John Edensor Littlewood
 

I read in the proof-sheets of Hardy on Ramanujan: 'As someone said, each of the positive integers was one of his personal friends.' My reaction was, 'I wonder who said that; I wish I had.' In the next proof-sheets I read (what now stands): 'It was Littlewood who said...' (What had happened was that Hardy had received the remark in silence and with a poker face, and I wrote it off as a dud....)

 
John Edensor Littlewood
 

The number of syllables in the English names of finite integers tends to increase as the integers grow larger, and must gradually increase indefinitely, since only a finite number of names can be made with a given finite number of syllables.

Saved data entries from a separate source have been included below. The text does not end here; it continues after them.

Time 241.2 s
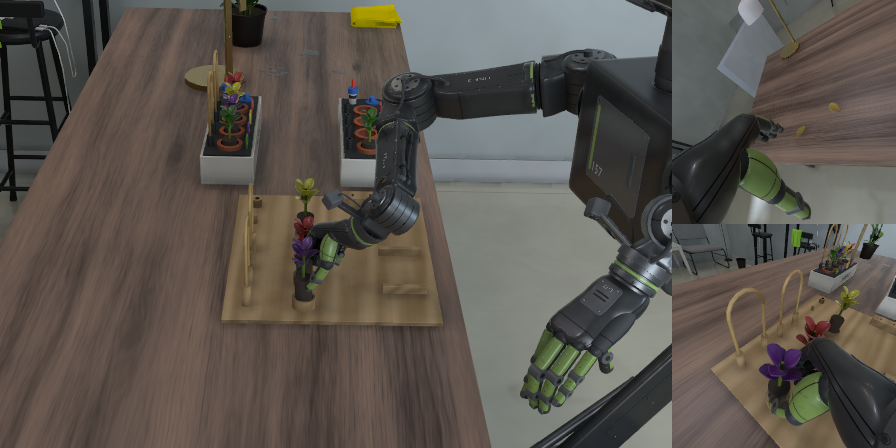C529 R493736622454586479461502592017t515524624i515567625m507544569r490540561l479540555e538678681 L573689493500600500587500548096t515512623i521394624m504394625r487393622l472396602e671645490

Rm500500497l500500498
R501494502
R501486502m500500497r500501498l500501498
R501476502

Hence the names of some integers must consist of at least nineteen syllables, and among these there must be a least. Hence "the least integer not nameable in fewer than nineteen syllables" must denote a definite integer; in fact, it denotes 111, 777. But "the least integer not nameable in fewer than nineteen syllables" is itself a name consisting of eighteen syllables; hence the least integer not nameable in fewer than nineteen syllables can be named in eighteen syllables, which is a contradiction. This contradiction was suggested to us by Mr. G. G. Berry of the Bodleian Library.